3.1 The psychologism objection

Frege (1884, Sects. \(\S \)34–35) and Frege’s (1890) review of Cantor’s (1887) mainly focus on the process of abstraction as a mental activity, which claims to provide the cardinal number starting from a given set of objects—as presented in \(\S \)2. Before evaluating Frege’s complaints, it should be remarked that abstractionist theories of numbers were widespread among philosophers and mathematicians of the nineteenth century—such as Dedekind and Husserl. The leading idea is that through abstraction from the properties of a set of objects we get the number corresponding to its size.
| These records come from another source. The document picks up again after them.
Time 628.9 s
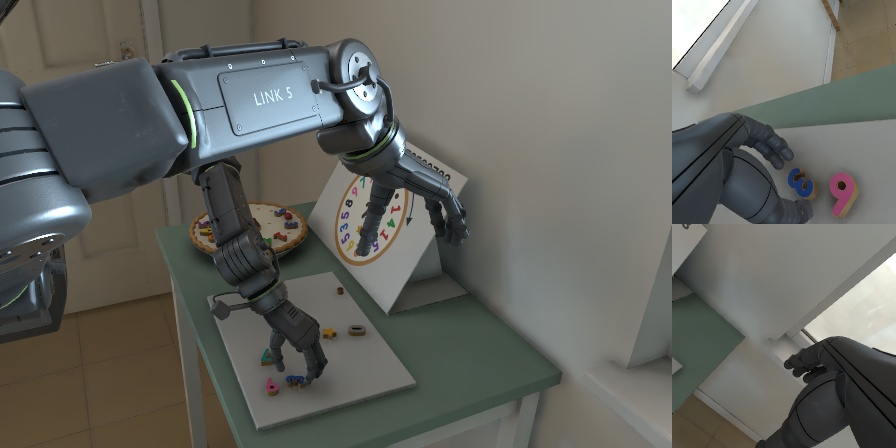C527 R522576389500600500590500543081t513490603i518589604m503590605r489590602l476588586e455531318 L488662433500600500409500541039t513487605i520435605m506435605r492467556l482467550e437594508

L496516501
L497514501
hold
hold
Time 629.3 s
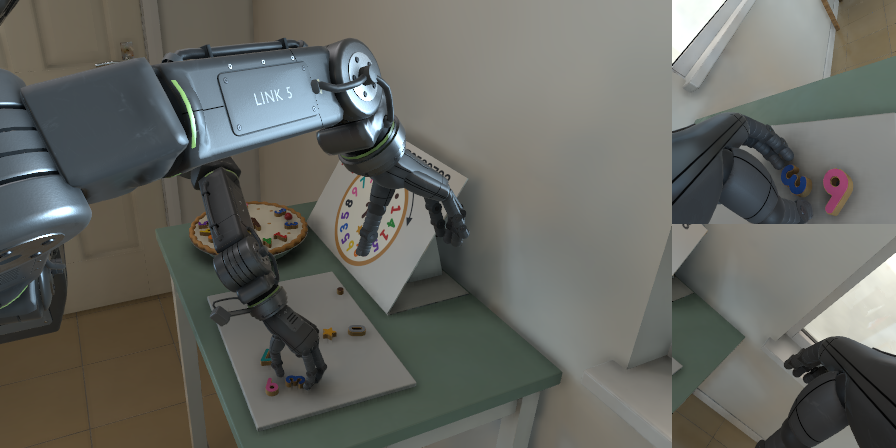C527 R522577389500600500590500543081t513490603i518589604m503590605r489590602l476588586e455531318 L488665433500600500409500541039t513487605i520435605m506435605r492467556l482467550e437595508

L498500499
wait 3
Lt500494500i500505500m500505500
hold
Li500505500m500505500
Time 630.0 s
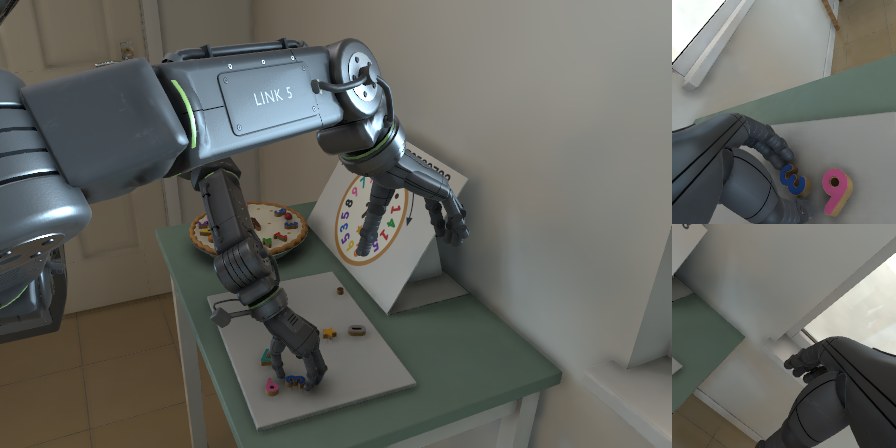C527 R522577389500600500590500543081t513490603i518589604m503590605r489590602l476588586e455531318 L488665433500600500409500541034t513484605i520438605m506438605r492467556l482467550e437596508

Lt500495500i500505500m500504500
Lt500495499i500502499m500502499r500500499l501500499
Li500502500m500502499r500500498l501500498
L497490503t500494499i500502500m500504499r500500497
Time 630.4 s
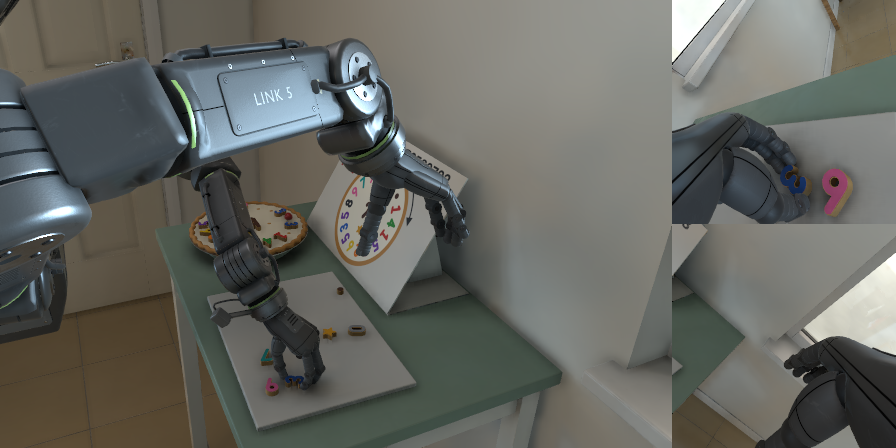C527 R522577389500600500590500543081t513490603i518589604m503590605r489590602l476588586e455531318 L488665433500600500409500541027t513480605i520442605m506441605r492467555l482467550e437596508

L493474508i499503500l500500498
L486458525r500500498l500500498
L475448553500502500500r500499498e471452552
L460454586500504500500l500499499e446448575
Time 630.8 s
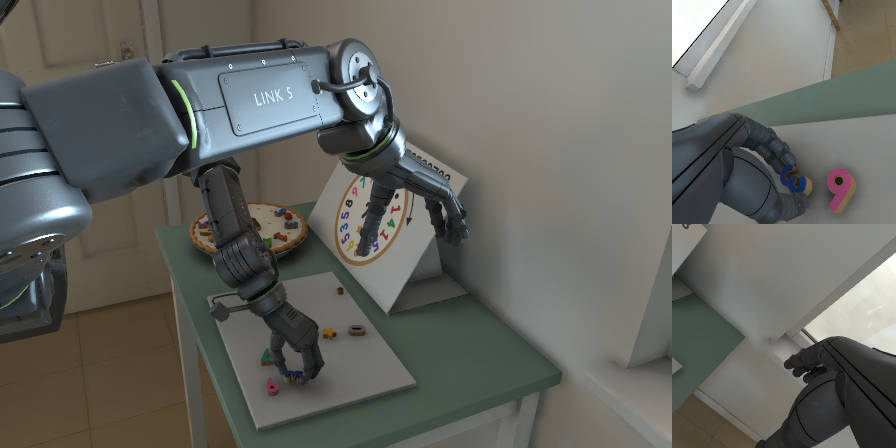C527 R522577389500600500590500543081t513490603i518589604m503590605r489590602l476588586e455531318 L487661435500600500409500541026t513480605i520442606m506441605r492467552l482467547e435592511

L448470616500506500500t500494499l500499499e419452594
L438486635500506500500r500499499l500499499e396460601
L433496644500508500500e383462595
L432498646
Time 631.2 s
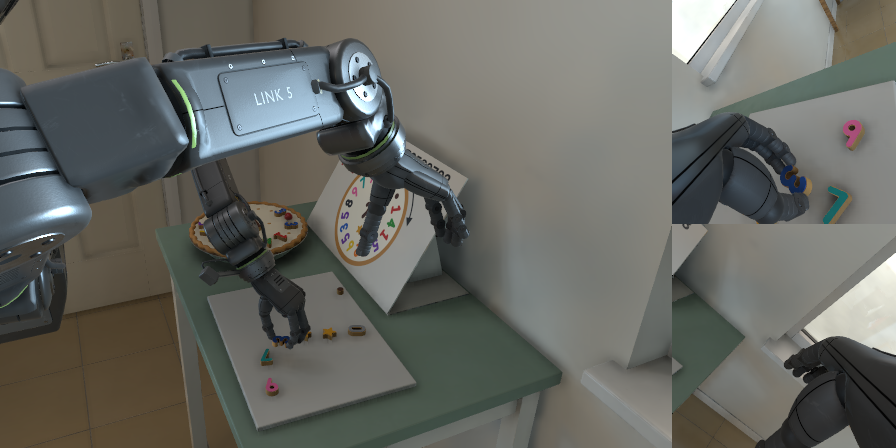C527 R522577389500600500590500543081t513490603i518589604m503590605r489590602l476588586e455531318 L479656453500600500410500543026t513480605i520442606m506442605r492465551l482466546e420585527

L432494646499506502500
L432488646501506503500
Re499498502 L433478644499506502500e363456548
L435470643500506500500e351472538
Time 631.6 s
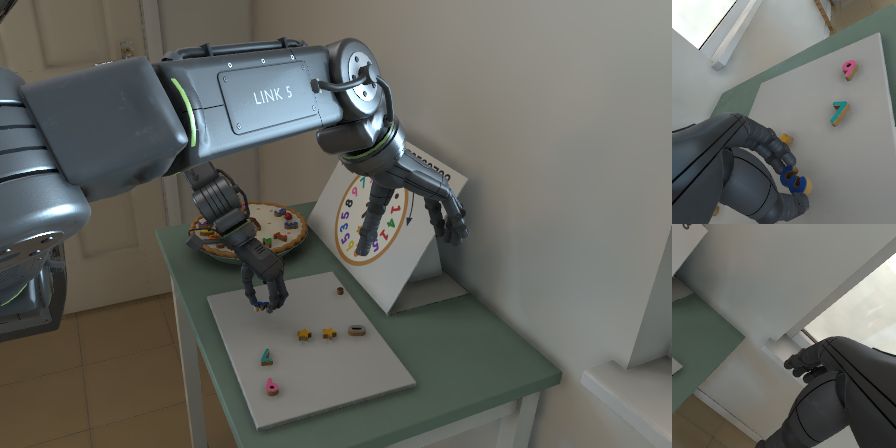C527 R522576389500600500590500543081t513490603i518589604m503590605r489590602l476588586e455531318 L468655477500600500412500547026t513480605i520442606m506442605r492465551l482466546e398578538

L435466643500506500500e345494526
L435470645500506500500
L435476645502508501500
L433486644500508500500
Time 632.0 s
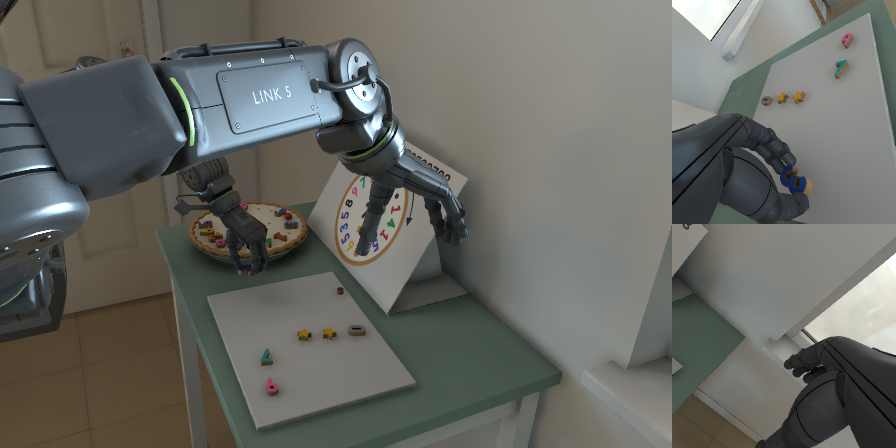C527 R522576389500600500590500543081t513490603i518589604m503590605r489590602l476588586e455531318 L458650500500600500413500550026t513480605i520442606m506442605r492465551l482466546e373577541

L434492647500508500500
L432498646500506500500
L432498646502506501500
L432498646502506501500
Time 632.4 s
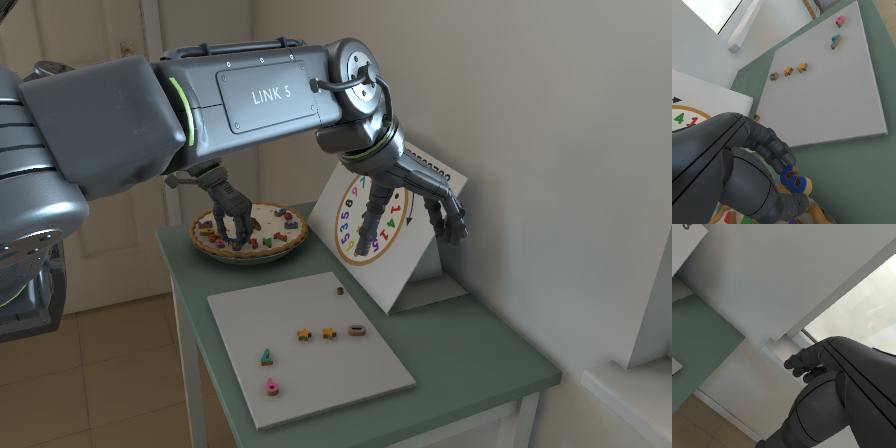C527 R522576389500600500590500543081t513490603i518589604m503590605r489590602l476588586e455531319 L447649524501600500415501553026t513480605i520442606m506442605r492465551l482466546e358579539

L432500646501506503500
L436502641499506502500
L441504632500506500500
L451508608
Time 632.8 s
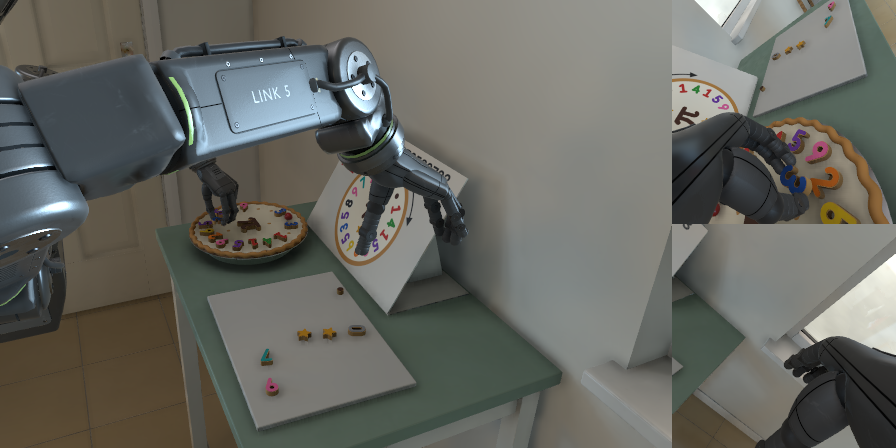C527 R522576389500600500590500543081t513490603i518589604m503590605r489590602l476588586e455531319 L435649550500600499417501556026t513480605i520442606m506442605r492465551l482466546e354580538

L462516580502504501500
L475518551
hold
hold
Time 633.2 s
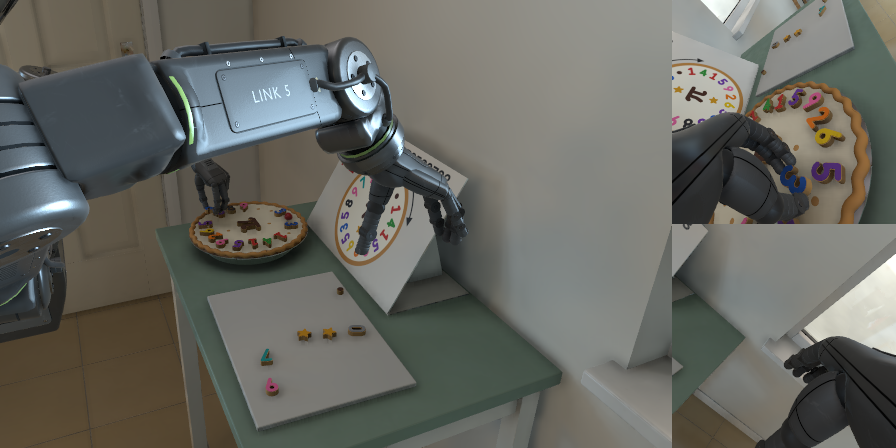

Frege’s psychologism objection can be summarized as follows: abstraction from the properties of the elements of a set does not provide the cardinal of the set, but only a more general property characterizing the elements of the set. Therefore, abstractionism is a psychological process which fails to provide an objective definition of numbers. As stressed by Dauben (2020), Cantor held an ambivalent stance over the psychological characterization of mathematics. On the one hand, he praises Frege’s (1884) for omitting psychological considerations from the foundation of arithmetic. On the other hand, he explicitly describes the abstraction process presented in §2 in psychological terms, asking:

Are not a set and the cardinal numbering belonging to it quite different things? Does not the first stand to us as an object, whereas the latter is an abstract image in our intellect? (Cantor 1887, p. 416)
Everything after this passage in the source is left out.